One of the stories told in this movie is that of 16-year-old Kelby, in Tuttle, Oklahoma.
Not too long ago high school was going pretty well for Kelby; she had average grades, and she was a valued player on her high school softball and basketball teams.
All of this changed after she decided to come out to her friends and family as a lesbian.
Tuttle is a small town where things get around fairly quickly, and this news was not received by everyone quite as well as Kelby had hoped.
She was ultimately faced with physical and verbal abuse from disapproving neighbors, friends, classmates, and teachers.
At one point, she was even assaulted by a van of teenage boys during school hours.
Yet despite her parents’ offers, Kelby refused to leave the city of Tuttle.
She chooses to stay in her small town and withstand the cruelty, intending to, as she puts it, “change a few minds”.
The film also features Kirk and Laura Smalley who, after the bully-related suicide of their 11-year-old son Ty, established an anti-bullying organization called “Stand for the Silent”, in order to help children in the position Ty was once in.
In the film, a 12-year-old boy named Alex of Sioux, Iowa, is harassed multiple times by  several different “bullies” on a bus ride home.
The scenes captured and the stories told are merely pieces of the struggles these individuals have overcome, and they are presented in this documentary not only to give a voice to each child and family affected by bullying, but to all those who fall silent amidst the chaos of the rest of the world.
There is one thing, however, stopping “Bully” from reaching its full potential: its rating.
Because of a few four-letter words used over the course of the movie, it received an R rating, and this brought much concern to supporters of the film.
They worry the given rating will prevent the most targeted audience from being able to see the movie, yet according to Fox News, the MPAA (Motion Pictures Association of America) claims that an R will not stop children from seeing the movie, but simply enable parents to make informed decisions.
Katy Butler, a high school student from Michigan, and a victim of bullying herself, disagrees wholeheartedly with the MPAA.

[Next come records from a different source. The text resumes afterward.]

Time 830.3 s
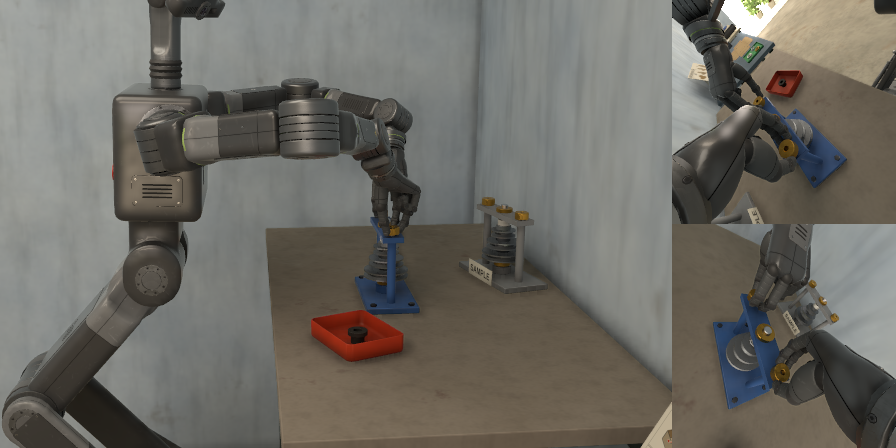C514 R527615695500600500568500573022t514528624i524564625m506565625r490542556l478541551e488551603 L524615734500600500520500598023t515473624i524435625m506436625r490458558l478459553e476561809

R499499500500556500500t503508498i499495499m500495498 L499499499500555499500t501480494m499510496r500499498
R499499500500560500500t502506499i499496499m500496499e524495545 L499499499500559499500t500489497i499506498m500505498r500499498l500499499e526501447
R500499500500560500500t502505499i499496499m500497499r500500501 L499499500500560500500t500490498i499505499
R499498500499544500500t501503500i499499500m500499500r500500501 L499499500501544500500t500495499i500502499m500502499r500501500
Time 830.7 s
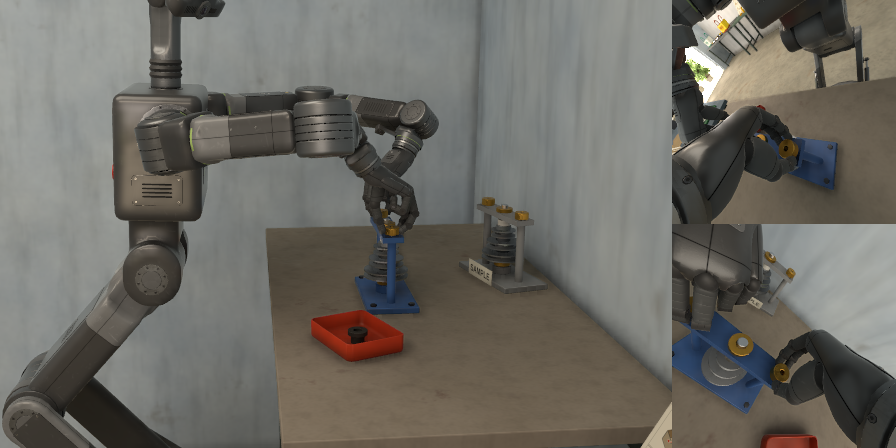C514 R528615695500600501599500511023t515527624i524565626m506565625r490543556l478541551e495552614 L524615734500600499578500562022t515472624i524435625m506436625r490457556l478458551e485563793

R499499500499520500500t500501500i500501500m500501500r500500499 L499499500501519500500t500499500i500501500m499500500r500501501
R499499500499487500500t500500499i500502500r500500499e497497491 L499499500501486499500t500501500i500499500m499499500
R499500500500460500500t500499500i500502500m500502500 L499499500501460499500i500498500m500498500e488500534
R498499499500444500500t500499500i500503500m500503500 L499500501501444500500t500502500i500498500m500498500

She decided to create an online petition demanding that they change the rating to PG-13, and the appeal reeled in over 150,000 signatures.

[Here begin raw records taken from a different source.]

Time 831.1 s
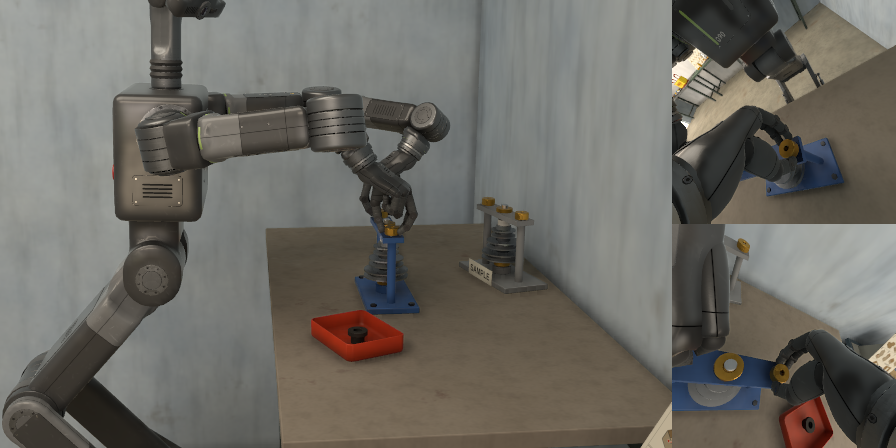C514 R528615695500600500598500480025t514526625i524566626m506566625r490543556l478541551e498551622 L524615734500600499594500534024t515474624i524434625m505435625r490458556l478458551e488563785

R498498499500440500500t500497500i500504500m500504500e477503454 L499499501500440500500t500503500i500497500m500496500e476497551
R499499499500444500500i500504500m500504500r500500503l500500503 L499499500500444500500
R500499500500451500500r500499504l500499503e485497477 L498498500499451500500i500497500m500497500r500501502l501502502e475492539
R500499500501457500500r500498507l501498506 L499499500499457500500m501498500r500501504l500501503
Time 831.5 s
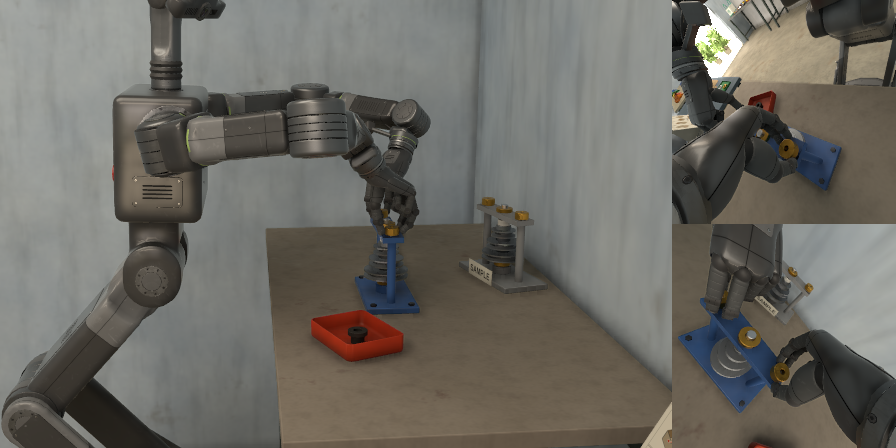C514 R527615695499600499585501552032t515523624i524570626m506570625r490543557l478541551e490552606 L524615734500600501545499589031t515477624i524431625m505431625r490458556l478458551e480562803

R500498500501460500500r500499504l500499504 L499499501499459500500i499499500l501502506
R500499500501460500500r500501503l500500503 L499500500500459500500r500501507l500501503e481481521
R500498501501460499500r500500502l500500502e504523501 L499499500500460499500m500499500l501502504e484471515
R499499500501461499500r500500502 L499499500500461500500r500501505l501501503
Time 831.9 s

Only time will tell whether the rating will stand until the premiere, but if one thing is certain, it’s that at least 150,000 strangers out there are in great support of “Bully” and the message it holds, along with all those involved in the movement which inspired the film, a movement called “The Bully Project”.

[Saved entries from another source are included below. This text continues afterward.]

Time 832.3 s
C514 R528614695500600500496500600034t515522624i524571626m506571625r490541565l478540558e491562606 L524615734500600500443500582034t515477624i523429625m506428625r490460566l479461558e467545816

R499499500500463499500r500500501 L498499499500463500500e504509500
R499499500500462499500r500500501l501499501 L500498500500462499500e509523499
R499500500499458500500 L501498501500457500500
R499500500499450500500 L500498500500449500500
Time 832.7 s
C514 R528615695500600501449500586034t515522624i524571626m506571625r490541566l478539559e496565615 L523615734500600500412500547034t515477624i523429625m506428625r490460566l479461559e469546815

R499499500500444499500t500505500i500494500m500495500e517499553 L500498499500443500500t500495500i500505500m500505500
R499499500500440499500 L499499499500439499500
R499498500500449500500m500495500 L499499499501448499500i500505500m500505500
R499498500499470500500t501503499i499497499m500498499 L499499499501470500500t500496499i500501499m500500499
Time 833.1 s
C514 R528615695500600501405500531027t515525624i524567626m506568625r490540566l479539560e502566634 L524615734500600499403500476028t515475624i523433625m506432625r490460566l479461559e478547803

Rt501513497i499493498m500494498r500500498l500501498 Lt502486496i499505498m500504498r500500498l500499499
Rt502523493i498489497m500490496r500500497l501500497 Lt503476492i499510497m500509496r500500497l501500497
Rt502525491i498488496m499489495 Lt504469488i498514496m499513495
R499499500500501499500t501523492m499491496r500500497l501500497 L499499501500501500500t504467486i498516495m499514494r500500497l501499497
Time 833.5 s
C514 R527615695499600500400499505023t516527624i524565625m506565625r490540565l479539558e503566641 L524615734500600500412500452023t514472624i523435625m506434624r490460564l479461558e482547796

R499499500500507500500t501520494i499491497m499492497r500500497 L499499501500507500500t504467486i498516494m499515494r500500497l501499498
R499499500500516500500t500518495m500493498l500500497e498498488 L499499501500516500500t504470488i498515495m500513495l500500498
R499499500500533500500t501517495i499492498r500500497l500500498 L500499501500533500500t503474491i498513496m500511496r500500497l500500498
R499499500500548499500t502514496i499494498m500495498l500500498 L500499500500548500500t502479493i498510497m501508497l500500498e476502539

The Bully Project is a collaboration effort made up of thousands, and every company, every family, every person involved is dedicated to ending the bully crisis in America once and for all.
Anyone who wishes to help the children suffering from bullying can be a part of the project simply by going to TheBullyProject.com and choosing to “join the movement”.
After becoming a member, one receives notifications regarding the latest “Bully Project” functions, and ways to get involved through community campaigns, social media, and video projects
Nearly 13 million children a year experience some form of harassment, discrimination, or abuse from their peers, so any sort of support is gladly received.
The founders of this project believe that with the right approach, and with enough heart and willpower, a difference can be made, and lives can be changed for the better.
Together the members strive to create a sense of both empathy and hope for all young victims of bullying, and raise awareness about the severity of the issue.
The more aware everyone becomes about the situation, the more responsive they will be, and the safer children will be allowed to feel in their schools and communities.
The director, producers, essentially every person involved in the making of  “Bully” hopes that the film will turn out to be a substantial step in raising awareness, and informing the public about the many ways they can get involved, and make a positive change in their community.